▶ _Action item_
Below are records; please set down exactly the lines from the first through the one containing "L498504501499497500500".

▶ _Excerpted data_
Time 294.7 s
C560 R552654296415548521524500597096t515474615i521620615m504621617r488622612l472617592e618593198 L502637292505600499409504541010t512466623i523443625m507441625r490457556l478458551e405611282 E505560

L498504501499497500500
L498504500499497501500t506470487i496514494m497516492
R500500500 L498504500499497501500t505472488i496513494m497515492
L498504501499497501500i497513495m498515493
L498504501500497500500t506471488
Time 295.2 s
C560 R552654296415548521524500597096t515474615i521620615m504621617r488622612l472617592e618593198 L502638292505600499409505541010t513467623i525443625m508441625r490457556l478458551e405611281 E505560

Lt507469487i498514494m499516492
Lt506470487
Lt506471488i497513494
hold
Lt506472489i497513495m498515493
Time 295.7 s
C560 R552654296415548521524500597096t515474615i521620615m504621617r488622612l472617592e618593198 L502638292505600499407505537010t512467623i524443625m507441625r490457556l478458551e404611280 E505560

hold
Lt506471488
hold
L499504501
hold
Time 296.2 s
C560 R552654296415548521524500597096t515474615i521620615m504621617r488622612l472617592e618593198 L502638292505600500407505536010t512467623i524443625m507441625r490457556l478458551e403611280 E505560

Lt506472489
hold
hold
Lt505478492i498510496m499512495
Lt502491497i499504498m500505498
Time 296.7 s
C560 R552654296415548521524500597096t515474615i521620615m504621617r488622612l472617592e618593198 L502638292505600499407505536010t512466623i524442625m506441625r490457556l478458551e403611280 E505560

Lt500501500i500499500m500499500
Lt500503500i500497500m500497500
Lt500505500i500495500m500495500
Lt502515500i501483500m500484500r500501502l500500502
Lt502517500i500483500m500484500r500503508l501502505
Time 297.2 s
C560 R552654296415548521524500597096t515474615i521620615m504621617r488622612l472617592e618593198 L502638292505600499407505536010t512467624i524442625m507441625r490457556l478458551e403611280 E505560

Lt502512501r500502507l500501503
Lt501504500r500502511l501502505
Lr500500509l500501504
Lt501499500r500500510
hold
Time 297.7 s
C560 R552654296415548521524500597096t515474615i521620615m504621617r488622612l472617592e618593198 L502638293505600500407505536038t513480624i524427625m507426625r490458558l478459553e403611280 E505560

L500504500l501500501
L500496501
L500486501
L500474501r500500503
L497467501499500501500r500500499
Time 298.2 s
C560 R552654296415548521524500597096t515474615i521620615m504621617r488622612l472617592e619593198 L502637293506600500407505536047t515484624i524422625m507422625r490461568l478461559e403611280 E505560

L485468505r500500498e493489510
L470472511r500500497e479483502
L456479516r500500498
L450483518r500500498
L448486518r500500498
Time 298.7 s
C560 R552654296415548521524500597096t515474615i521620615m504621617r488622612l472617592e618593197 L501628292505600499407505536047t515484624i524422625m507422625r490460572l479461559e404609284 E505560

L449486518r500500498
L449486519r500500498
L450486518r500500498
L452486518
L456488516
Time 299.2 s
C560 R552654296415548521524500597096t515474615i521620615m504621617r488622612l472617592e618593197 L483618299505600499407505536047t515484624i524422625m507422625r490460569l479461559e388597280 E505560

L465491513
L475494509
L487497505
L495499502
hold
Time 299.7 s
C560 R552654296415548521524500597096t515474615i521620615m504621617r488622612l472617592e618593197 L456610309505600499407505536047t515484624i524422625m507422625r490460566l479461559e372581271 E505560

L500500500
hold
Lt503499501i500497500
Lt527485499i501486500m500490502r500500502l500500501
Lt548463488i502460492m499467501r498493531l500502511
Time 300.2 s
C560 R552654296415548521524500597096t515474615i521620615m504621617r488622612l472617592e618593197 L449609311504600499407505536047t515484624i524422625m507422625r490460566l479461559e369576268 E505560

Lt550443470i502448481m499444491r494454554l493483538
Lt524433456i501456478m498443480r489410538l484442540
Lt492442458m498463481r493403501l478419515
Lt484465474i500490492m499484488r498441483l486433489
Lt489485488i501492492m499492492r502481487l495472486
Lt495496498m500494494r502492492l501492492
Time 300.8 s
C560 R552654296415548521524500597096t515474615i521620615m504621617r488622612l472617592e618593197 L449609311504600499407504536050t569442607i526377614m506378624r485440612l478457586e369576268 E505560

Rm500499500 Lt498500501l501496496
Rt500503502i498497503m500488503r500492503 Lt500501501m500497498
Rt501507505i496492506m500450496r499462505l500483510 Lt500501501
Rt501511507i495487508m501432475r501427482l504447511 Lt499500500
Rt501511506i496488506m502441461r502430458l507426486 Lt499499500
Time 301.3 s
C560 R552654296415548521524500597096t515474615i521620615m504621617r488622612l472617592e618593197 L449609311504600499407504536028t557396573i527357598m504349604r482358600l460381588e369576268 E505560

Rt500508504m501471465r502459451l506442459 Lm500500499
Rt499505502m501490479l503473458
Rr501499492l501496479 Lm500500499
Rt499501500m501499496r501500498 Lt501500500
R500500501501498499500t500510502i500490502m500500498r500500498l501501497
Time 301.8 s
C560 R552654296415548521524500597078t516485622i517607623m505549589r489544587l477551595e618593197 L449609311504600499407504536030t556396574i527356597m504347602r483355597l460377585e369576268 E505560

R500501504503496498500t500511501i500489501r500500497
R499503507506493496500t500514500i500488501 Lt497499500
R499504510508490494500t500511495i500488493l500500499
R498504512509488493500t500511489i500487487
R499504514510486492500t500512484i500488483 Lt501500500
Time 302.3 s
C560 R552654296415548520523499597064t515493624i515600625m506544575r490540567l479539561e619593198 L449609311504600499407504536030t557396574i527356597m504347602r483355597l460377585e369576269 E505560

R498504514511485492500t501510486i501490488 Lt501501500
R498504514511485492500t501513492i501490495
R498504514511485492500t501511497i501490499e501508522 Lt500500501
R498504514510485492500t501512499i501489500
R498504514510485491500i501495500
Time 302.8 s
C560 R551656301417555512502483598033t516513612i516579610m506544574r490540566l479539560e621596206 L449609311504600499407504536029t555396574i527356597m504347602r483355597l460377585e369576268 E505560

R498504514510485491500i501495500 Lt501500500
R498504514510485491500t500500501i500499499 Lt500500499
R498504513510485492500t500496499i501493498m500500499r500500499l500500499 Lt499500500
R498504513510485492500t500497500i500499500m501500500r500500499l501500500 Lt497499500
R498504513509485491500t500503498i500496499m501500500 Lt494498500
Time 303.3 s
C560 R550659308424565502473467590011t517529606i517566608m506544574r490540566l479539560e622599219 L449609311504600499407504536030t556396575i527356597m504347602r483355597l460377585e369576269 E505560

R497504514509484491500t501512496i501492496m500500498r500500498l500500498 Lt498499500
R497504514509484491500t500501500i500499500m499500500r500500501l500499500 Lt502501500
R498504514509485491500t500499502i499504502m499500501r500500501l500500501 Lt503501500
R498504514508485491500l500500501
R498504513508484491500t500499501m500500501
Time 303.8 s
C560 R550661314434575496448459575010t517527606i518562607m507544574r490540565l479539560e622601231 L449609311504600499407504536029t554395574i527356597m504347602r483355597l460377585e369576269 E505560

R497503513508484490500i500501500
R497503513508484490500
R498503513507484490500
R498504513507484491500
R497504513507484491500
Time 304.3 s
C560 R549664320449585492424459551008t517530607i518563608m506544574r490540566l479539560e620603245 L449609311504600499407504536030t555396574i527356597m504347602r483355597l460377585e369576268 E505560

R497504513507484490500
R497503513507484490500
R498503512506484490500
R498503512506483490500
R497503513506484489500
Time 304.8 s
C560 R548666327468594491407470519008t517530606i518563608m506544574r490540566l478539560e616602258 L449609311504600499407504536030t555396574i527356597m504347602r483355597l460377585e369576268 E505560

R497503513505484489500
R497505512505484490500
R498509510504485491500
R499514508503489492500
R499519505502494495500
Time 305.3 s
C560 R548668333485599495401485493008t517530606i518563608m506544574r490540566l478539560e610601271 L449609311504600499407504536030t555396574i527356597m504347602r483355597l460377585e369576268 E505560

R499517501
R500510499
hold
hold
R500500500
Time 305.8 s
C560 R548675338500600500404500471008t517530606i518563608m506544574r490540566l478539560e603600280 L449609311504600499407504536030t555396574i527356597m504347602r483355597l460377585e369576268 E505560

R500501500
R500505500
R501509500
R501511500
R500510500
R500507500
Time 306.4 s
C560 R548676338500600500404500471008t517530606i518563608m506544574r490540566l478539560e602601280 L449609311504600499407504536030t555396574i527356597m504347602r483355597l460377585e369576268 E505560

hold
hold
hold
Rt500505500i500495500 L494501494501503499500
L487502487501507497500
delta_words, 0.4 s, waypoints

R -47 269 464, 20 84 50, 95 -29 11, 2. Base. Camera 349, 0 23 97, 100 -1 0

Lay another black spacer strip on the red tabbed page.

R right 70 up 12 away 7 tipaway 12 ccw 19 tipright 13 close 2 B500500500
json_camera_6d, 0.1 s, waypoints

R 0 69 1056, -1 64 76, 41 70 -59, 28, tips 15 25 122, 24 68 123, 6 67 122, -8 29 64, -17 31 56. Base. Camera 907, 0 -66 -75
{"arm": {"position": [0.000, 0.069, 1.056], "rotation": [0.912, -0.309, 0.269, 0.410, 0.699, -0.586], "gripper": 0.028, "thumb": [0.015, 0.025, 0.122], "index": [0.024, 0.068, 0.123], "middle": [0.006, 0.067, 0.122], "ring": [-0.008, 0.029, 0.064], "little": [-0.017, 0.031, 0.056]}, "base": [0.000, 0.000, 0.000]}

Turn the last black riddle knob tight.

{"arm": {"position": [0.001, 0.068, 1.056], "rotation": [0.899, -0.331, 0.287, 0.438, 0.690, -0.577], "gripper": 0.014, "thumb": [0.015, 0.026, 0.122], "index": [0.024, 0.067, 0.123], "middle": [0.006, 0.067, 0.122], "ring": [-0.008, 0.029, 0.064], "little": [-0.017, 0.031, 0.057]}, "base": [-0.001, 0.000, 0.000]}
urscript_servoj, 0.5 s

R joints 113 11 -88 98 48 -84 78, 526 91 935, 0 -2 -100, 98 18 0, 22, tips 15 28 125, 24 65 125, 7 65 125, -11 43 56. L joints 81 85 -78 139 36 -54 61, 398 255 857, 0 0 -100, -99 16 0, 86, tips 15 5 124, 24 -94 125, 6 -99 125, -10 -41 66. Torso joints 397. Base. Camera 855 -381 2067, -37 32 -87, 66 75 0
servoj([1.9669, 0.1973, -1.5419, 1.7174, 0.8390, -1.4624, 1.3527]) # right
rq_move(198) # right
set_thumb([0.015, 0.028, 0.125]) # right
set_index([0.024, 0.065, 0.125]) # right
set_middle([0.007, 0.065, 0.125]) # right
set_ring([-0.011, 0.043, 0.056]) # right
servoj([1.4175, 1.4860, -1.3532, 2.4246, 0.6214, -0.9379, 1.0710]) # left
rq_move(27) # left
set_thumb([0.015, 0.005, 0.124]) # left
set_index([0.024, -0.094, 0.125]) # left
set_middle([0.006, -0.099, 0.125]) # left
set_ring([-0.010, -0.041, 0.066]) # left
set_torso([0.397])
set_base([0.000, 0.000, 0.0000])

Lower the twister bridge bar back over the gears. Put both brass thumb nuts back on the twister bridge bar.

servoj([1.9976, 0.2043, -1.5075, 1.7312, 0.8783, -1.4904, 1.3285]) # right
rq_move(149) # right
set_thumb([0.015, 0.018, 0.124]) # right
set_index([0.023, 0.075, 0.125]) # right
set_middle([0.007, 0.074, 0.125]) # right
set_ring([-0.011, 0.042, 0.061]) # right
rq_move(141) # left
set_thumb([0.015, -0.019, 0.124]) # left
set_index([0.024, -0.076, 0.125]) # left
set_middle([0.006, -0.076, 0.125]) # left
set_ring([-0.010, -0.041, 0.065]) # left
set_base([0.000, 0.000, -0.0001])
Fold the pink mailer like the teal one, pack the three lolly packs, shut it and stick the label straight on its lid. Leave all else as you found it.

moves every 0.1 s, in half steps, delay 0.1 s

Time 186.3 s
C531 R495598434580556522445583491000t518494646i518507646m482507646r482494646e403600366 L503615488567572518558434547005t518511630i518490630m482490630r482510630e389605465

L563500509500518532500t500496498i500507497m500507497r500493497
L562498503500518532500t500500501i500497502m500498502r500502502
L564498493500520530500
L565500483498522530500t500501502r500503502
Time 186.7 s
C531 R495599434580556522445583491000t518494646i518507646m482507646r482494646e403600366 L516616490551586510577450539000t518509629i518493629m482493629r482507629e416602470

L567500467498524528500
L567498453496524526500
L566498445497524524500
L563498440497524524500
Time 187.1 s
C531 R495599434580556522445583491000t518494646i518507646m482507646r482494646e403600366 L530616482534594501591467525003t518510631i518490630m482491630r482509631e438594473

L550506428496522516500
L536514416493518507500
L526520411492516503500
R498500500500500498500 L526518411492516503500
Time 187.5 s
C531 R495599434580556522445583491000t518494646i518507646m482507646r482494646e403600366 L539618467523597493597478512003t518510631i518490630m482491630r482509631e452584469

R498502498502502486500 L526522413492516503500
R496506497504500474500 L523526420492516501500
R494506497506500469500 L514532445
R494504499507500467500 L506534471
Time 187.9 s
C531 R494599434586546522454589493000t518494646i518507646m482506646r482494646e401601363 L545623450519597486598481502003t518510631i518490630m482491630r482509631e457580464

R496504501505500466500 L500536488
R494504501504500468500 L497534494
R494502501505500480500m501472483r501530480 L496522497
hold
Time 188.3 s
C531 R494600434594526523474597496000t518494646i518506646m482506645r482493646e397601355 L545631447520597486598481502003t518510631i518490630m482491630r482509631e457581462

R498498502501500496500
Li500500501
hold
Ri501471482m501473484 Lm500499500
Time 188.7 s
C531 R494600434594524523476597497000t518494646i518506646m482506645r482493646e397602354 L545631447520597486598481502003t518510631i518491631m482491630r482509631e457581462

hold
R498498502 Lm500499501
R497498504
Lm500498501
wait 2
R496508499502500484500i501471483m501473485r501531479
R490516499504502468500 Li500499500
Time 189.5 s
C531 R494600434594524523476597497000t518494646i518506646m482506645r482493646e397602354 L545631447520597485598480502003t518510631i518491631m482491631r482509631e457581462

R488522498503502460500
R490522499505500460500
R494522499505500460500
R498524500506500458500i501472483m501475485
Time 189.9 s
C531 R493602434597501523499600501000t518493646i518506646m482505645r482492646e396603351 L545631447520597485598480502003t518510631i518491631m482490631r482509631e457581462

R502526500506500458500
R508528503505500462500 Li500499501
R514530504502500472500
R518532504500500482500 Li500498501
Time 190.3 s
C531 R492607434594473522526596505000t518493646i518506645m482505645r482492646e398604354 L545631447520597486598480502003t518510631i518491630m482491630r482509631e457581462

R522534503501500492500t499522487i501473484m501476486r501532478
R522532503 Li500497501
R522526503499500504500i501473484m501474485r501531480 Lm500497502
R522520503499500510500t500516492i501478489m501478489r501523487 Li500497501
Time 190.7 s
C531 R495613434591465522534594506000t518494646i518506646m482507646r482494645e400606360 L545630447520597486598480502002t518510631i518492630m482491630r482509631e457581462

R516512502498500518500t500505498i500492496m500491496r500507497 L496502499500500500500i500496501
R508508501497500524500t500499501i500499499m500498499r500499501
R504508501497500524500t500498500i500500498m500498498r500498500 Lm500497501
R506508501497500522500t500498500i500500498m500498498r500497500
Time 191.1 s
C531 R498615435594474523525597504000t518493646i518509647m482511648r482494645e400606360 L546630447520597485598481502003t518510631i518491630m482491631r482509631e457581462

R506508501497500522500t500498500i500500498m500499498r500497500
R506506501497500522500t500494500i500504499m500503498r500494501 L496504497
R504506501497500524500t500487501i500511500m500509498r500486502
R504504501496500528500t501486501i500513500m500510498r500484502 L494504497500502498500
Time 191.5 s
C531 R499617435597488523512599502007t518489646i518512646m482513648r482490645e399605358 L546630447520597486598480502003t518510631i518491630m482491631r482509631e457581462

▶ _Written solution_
Time 294.7 s
C560 R552654296415548521524500597096t515474615i521620615m504621617r488622612l472617592e618593198 L502637292505600499409504541010t512466623i523443625m507441625r490457556l478458551e405611282 E505560

L498504501499497500500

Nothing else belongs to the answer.